Title: AI4Water v1.0: an open-source python package for modeling hydrological time series using data-driven methods

Author
item PYO, JONG CHEOL - PUSAN NATIONAL UNIVERSITY
item Pachepsky, Yakov
item KIM, SOOBIN - ULSAN NATIONAL INSTITUTE OF SCIENCE AND TECHNOLOGY (UNIST)
item ABBAS, ATHER - ULSAN NATIONAL INSTITUTE OF SCIENCE AND TECHNOLOGY (UNIST)
item KIM, MINJEONG - KOREA ATOMIC ENERGY RESEARCH INSTITUTE (KAERI)
item KWON, JONGSUN - KOREA ATOMIC ENERGY RESEARCH INSTITUTE (KAERI)
item LIGARAY, MAYZONEE - COLLABORATOR
item CHO, KYUNGHWA - ULSAN NATIONAL INSTITUTE OF SCIENCE AND TECHNOLOGY (UNIST)

Submitted to: Geoscientific Model Development
Publication Type: Peer Reviewed Journal
Publication Acceptance Date: 2/11/2022
Publication Date: 8/8/2022
Citation: Pyo, J., Pachepsky, Y.A., Kim, S., Abbas, A., Kim, M., Kwon, J., Ligaray, M., Cho, K. 2022. AI4Water v1.0: an open-source python package for modeling hydrological time series using data-driven methods. Geoscientific Model Development. 15(7):3021-3039.

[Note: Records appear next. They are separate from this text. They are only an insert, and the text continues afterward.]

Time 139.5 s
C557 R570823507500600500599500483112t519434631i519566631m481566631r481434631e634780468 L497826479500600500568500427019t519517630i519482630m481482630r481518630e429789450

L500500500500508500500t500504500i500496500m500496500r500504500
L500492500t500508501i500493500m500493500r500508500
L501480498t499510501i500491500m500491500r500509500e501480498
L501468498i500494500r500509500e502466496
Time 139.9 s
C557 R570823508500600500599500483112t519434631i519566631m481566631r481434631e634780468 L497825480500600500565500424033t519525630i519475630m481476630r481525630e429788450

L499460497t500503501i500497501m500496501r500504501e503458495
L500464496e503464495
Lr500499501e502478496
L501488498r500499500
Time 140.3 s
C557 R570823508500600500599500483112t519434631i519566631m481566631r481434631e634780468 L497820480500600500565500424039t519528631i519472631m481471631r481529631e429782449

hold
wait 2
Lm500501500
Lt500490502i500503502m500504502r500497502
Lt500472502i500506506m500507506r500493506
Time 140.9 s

Interpretive Summary: Progress in monitoring technologies has resulted in accumulating long-term observations from permanently installed sensors. Using such data for predictions has long been viewed as the essential goal. Predicted measurements often depended on recent observations and observations made in the distant past. Whereas standard statistical regression methods were not helpful for predictions in such situations, one artificial intelligence method, long short-term memory modeling (LSTM), appeared to be efficient. LSTM recently became popular in water quality research and applications. Our review showed that LSTM becomes more accurate when combined with other machine learning methods, such as convolutional neural networks and attention networks. LSTM is useful in estimating mission data and may benefit from data preprocessing. Utilizing site specific static information about the environmental settings holds promises. This work will be helpful to researchers and practitioners creating and using long sequences of ecological measurements, including water quality parameters.

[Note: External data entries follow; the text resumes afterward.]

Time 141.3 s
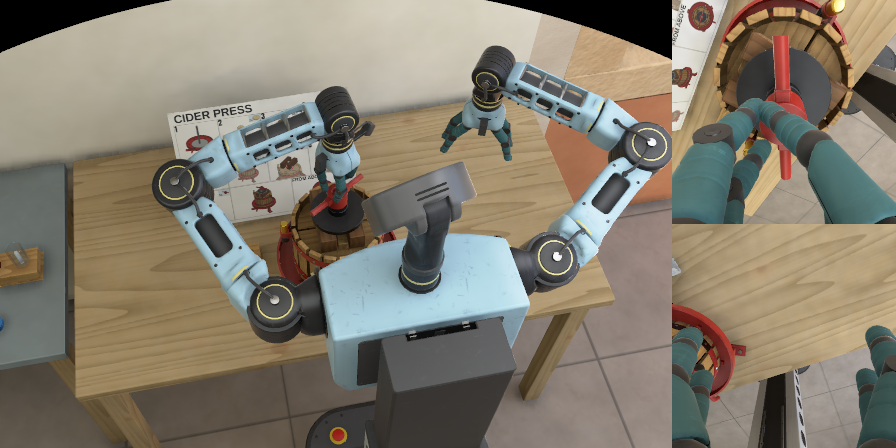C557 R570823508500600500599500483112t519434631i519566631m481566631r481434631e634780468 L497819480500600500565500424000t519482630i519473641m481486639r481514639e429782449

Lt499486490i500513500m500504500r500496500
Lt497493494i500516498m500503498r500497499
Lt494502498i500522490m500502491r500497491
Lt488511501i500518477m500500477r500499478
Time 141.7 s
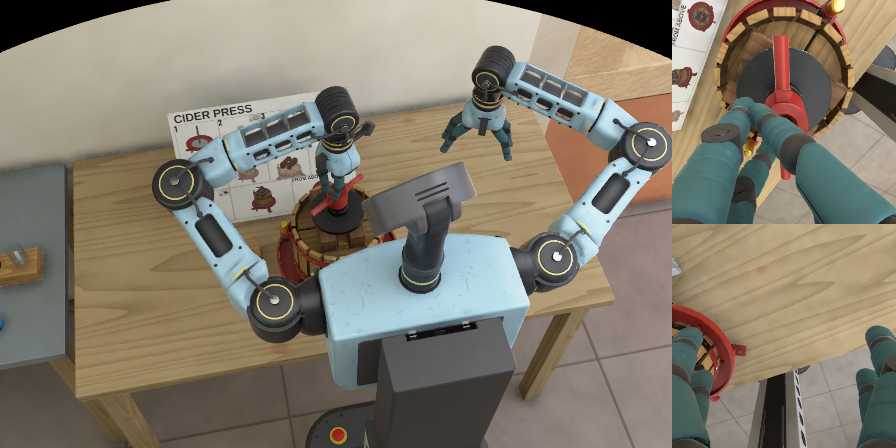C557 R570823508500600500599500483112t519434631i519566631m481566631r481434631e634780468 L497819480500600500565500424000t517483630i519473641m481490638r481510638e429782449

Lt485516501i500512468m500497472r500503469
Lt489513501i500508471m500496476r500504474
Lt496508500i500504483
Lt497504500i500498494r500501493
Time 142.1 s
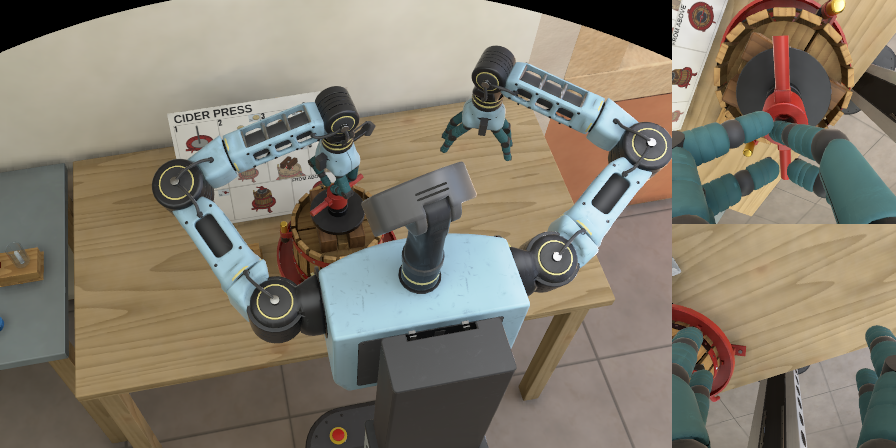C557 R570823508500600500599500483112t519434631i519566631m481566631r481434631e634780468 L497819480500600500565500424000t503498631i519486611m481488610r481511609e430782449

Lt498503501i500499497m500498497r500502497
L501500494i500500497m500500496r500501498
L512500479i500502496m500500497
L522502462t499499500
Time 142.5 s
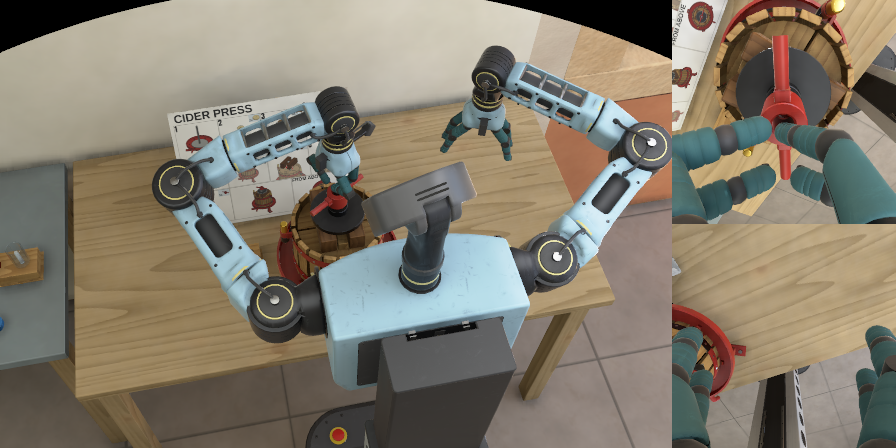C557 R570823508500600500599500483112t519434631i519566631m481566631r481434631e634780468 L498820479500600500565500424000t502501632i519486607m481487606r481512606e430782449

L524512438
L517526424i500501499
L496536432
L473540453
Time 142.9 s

Technical Abstract: Machine learning has shown great promise for simulating hydrological phenomena. However, the development of machine-learning-based hydrological models requires advanced skills from diverse fields, such as programming and hydrological modeling. Additionally, data preprocessing and post-processing when training and testing machine learning models are a time-intensive process. In this study, we developed a python-based framework that simplifies the process of building and training machine learning-based hydrological models and automates the process of pre-processing hydrological data and post-processing model results. Pre-processing utilities assist in incorporating domain knowledge of hydrology in the machine learning model, such as the distribution of weather data into hydrologic response units (HRUs) based on different HRU discretization definitions. The post-processing utilities help in interpreting the model’s results from a hydrological point of view. This framework will help increase the application of machine-learning-based modeling approaches in hydrological sciences.